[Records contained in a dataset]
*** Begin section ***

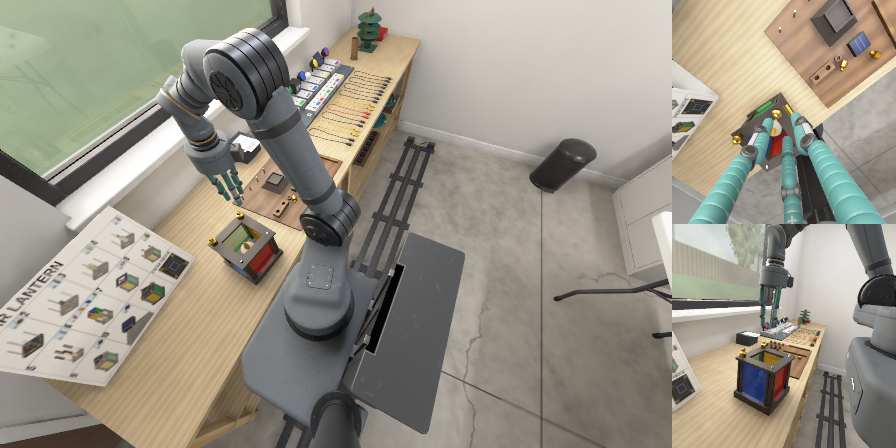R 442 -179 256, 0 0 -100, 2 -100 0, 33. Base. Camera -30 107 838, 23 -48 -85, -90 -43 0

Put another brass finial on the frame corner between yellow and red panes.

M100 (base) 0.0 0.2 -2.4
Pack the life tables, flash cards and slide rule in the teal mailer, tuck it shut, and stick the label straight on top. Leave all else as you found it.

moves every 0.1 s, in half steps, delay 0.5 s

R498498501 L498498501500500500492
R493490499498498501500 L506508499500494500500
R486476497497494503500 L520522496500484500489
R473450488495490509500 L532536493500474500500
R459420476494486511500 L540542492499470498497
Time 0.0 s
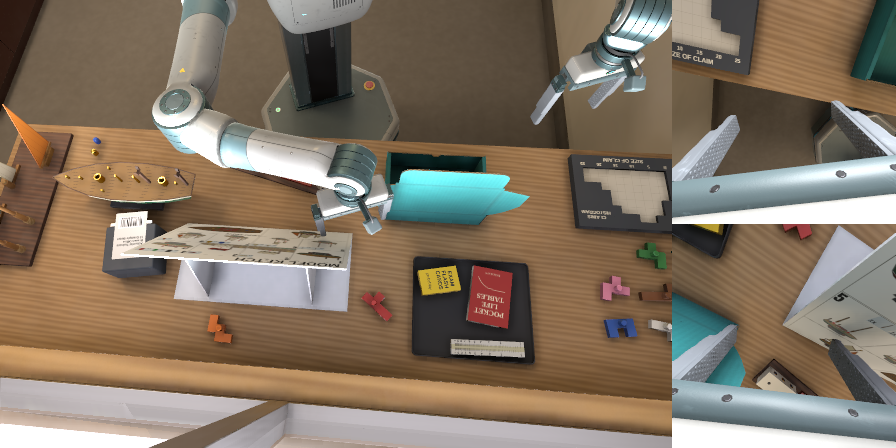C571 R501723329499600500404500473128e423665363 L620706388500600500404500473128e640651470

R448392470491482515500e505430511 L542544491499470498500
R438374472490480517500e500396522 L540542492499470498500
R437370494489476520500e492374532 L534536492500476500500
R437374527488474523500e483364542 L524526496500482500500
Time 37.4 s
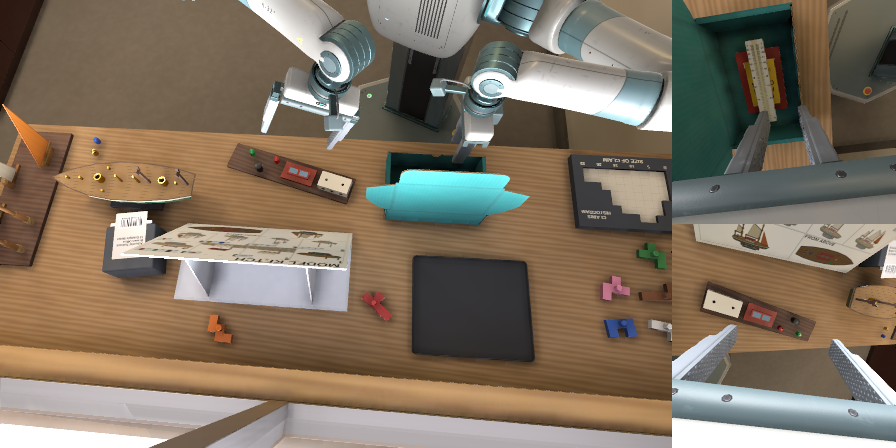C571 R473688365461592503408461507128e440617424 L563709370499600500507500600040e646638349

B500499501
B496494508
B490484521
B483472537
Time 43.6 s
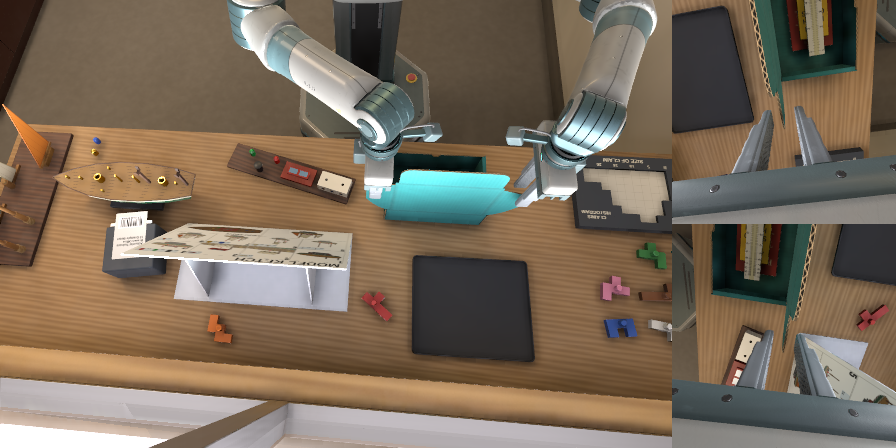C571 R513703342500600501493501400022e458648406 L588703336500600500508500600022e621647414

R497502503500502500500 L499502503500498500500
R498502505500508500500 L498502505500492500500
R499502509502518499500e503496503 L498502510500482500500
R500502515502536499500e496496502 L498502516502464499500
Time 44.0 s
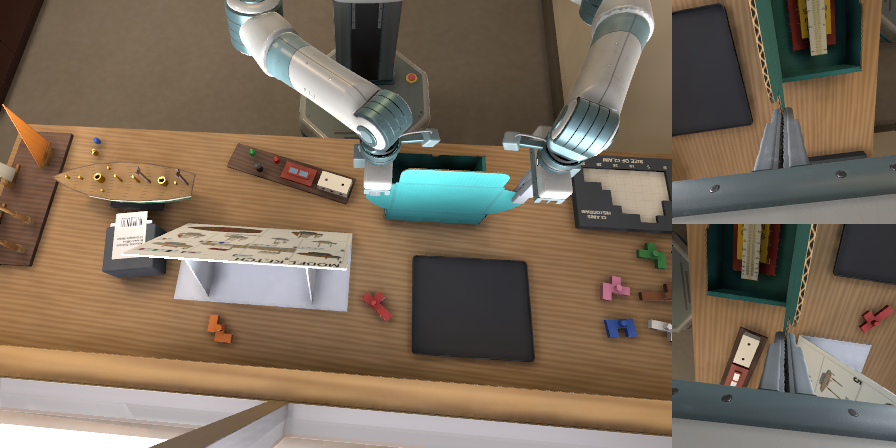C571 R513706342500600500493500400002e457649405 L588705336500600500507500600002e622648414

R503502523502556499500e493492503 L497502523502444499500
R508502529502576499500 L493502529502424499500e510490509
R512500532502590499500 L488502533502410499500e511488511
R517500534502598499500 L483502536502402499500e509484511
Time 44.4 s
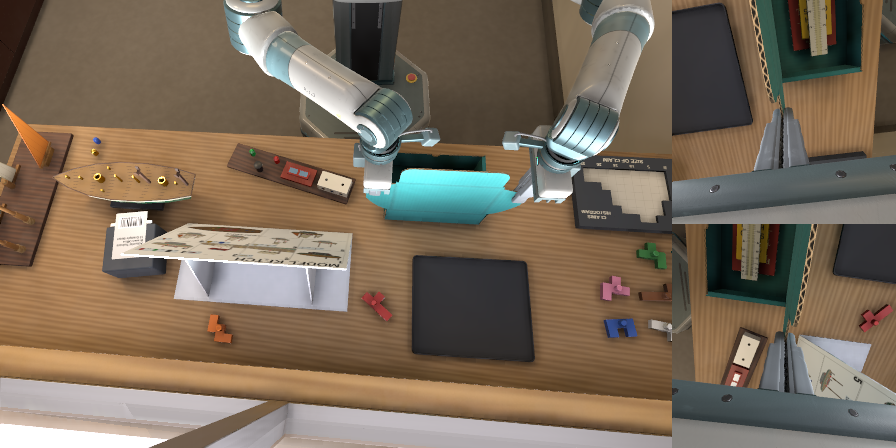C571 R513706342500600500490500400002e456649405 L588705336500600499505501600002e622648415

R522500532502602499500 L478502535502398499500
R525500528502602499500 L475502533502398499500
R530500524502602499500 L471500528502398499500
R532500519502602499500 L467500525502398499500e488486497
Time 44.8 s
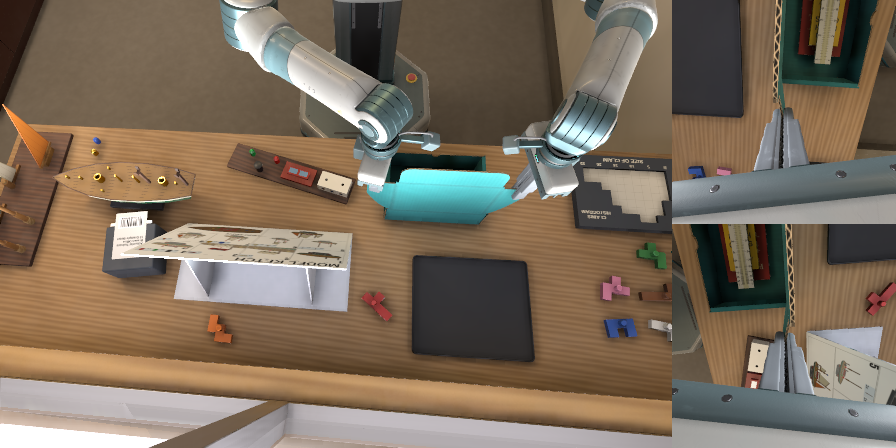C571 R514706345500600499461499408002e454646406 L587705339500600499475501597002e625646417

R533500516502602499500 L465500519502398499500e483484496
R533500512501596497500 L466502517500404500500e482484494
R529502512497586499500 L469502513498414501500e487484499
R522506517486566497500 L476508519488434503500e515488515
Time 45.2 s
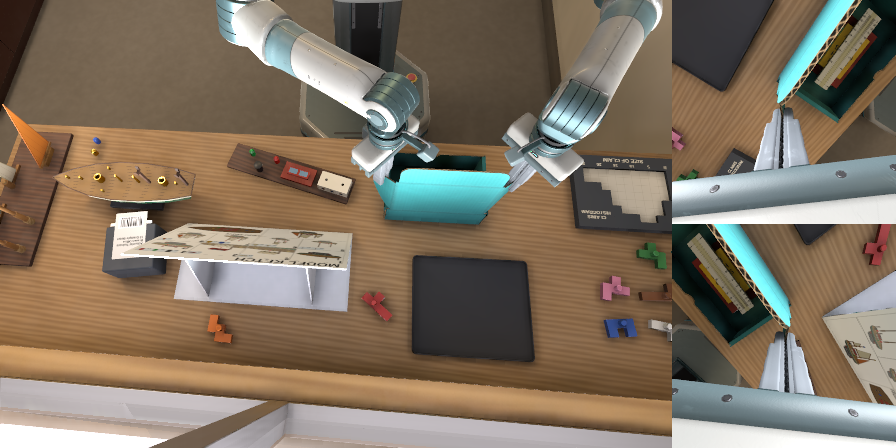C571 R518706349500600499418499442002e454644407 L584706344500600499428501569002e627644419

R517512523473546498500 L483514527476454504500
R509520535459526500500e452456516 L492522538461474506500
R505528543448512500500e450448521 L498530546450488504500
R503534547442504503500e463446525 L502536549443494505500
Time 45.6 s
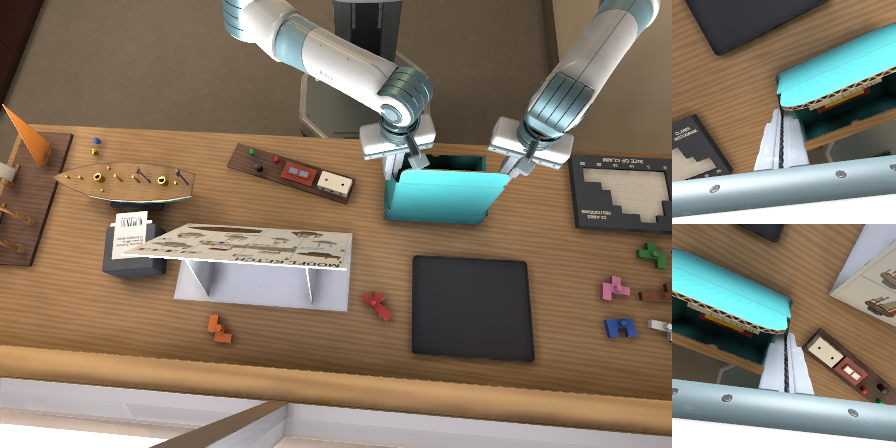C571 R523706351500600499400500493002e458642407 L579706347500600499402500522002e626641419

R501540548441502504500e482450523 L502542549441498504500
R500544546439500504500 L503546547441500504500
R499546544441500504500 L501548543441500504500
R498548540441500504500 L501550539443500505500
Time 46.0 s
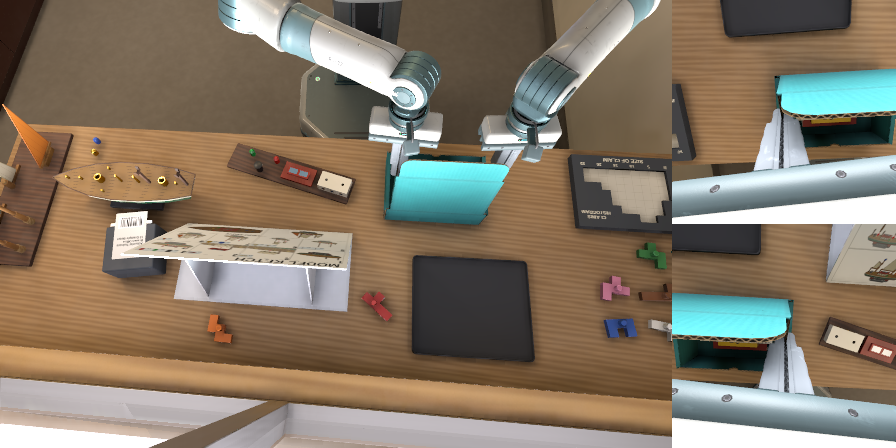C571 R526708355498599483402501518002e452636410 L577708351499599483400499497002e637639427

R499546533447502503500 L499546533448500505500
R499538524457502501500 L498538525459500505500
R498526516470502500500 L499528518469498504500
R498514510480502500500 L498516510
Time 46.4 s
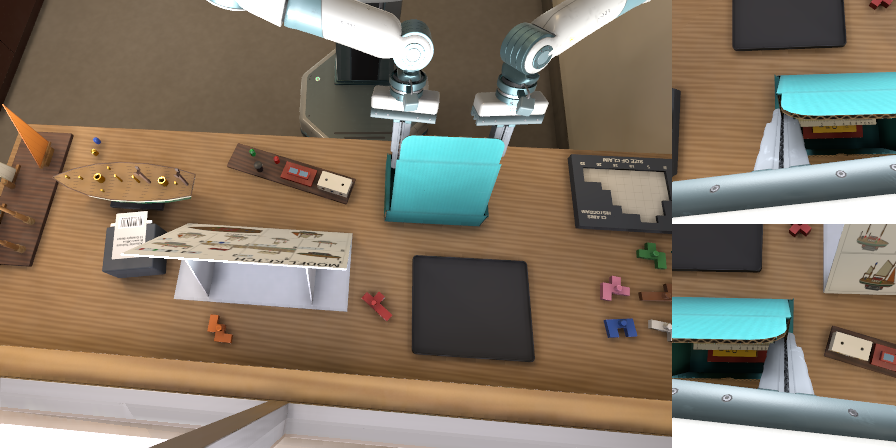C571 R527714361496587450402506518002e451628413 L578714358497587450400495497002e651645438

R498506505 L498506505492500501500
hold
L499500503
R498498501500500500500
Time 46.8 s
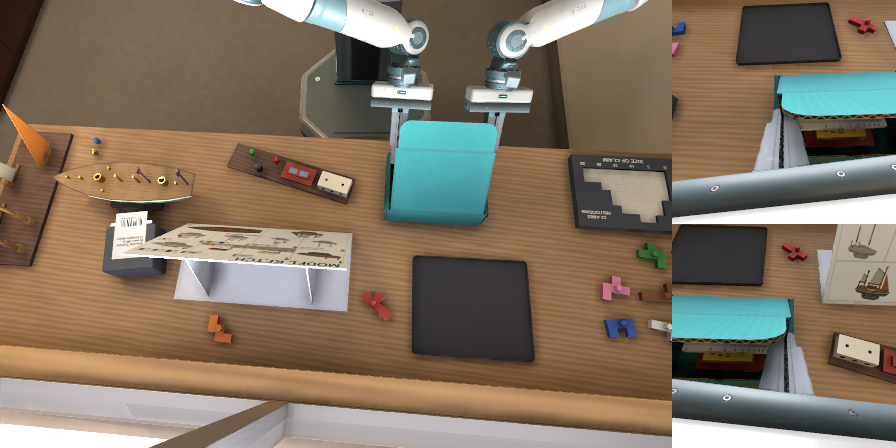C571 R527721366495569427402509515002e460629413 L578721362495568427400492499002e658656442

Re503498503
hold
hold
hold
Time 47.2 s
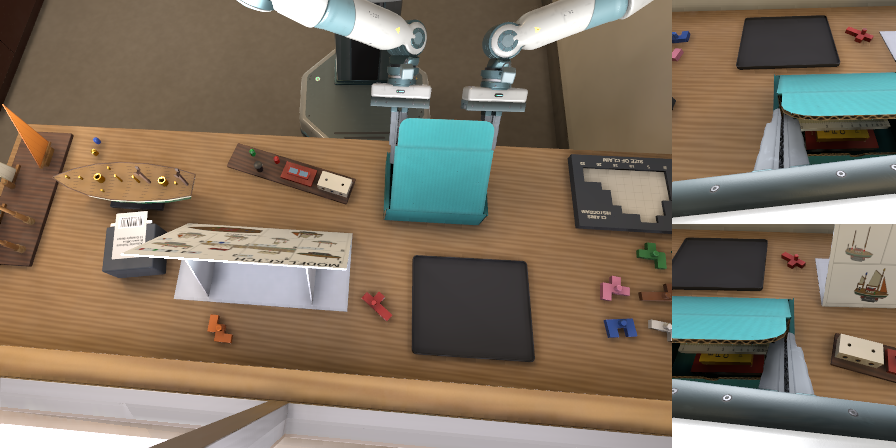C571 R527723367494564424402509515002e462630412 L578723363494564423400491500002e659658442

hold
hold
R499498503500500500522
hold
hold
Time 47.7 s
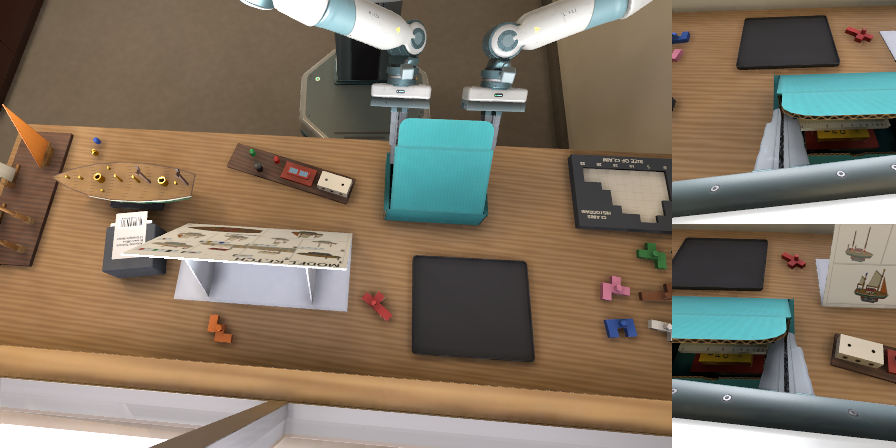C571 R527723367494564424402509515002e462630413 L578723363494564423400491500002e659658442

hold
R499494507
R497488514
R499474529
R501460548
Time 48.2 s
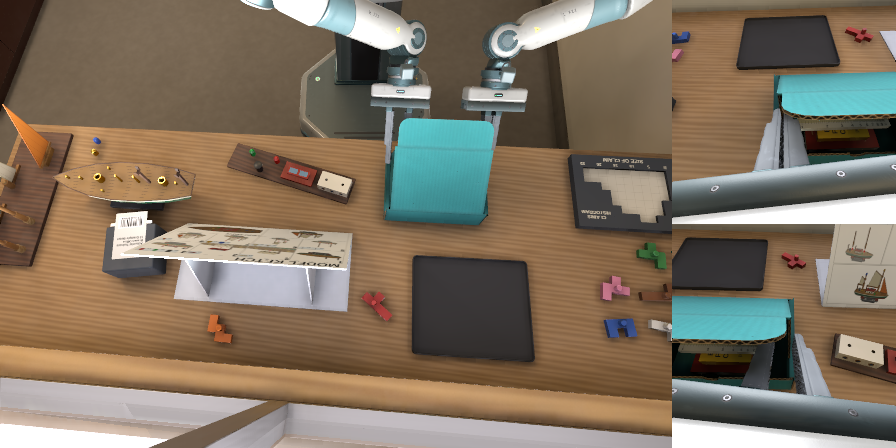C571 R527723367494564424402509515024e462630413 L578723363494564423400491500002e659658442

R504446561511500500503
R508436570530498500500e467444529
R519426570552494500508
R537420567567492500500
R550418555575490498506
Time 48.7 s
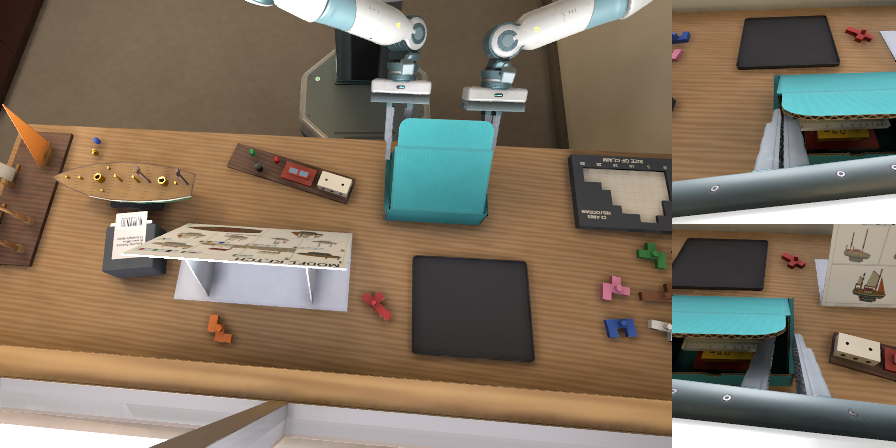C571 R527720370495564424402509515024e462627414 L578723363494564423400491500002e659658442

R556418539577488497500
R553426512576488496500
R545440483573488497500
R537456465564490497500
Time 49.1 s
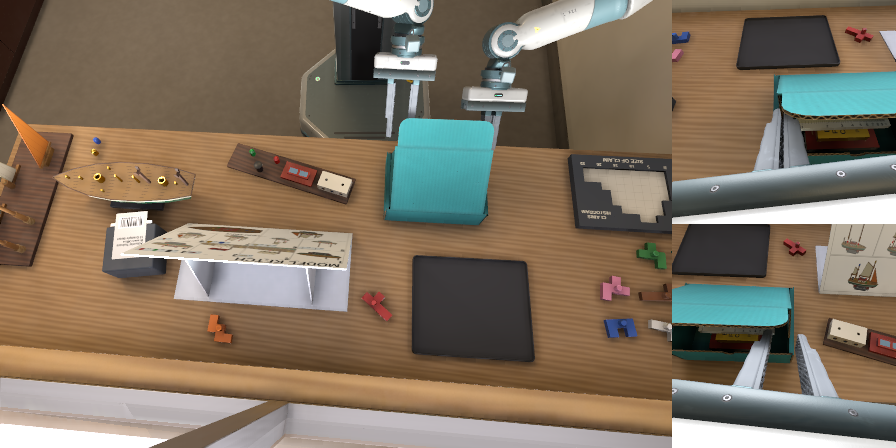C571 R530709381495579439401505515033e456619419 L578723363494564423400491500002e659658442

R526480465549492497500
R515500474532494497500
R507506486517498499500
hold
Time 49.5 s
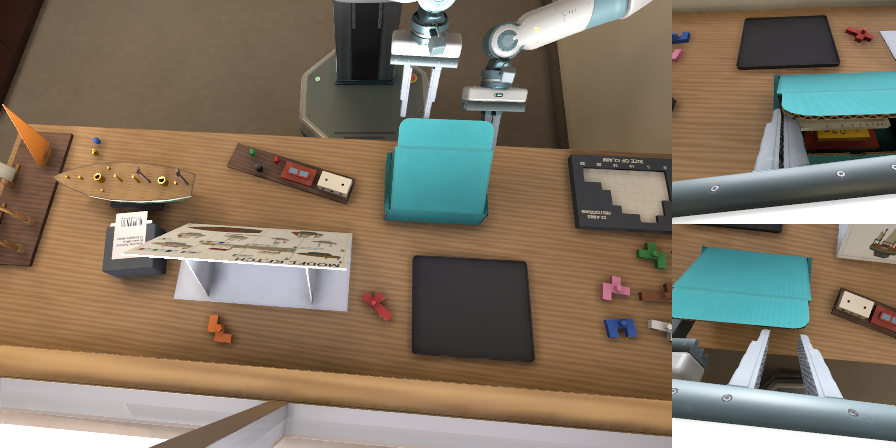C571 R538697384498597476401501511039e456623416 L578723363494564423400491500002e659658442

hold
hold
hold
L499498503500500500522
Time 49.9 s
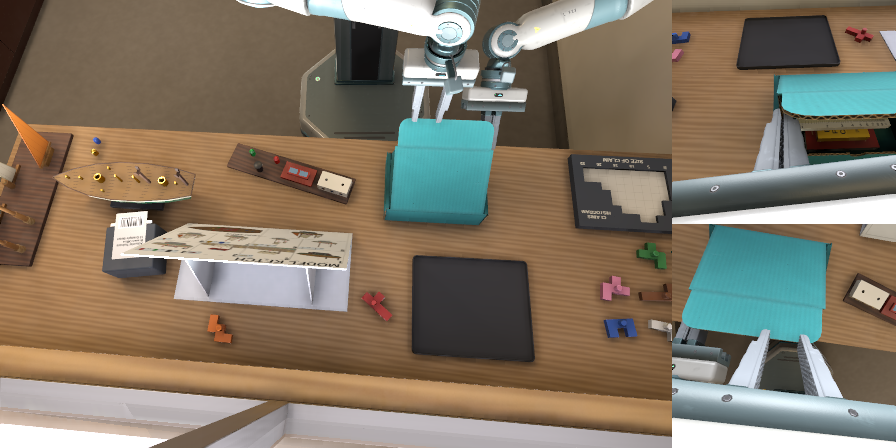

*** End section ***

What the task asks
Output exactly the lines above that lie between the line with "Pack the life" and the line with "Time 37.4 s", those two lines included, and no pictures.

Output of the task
Pack the life tables, flash cards and slide rule in the teal mailer, tuck it shut, and stick the label straight on top. Leave all else as you found it.

moves every 0.1 s, in half steps, delay 0.5 s

R498498501 L498498501500500500492
R493490499498498501500 L506508499500494500500
R486476497497494503500 L520522496500484500489
R473450488495490509500 L532536493500474500500
R459420476494486511500 L540542492499470498497
Time 0.0 s
C571 R501723329499600500404500473128e423665363 L620706388500600500404500473128e640651470

R448392470491482515500e505430511 L542544491499470498500
R438374472490480517500e500396522 L540542492499470498500
R437370494489476520500e492374532 L534536492500476500500
R437374527488474523500e483364542 L524526496500482500500
Time 37.4 s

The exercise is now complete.